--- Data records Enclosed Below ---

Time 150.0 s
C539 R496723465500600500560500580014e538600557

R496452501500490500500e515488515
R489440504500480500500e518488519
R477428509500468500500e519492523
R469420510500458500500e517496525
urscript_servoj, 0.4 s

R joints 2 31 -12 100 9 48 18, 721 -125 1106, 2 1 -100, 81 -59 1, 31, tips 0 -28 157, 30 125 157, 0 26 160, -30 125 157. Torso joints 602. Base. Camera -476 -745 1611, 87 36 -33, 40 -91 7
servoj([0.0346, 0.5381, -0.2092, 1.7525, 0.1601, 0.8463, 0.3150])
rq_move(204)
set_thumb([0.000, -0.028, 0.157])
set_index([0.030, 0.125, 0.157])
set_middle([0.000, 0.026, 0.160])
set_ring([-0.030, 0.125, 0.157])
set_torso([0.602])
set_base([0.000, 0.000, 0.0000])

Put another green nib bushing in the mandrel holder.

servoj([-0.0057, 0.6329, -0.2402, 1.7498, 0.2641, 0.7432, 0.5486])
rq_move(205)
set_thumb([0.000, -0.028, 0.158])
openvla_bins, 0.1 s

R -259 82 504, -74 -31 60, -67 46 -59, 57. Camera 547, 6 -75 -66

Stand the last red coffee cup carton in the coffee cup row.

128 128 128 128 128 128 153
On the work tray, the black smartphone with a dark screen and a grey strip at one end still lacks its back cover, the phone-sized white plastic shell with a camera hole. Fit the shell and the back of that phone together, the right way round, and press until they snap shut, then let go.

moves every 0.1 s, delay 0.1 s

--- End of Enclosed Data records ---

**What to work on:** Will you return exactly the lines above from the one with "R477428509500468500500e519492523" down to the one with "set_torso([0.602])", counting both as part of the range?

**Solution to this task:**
R477428509500468500500e519492523
R469420510500458500500e517496525
urscript_servoj, 0.4 s

R joints 2 31 -12 100 9 48 18, 721 -125 1106, 2 1 -100, 81 -59 1, 31, tips 0 -28 157, 30 125 157, 0 26 160, -30 125 157. Torso joints 602. Base. Camera -476 -745 1611, 87 36 -33, 40 -91 7
servoj([0.0346, 0.5381, -0.2092, 1.7525, 0.1601, 0.8463, 0.3150])
rq_move(204)
set_thumb([0.000, -0.028, 0.157])
set_index([0.030, 0.125, 0.157])
set_middle([0.000, 0.026, 0.160])
set_ring([-0.030, 0.125, 0.157])
set_torso([0.602])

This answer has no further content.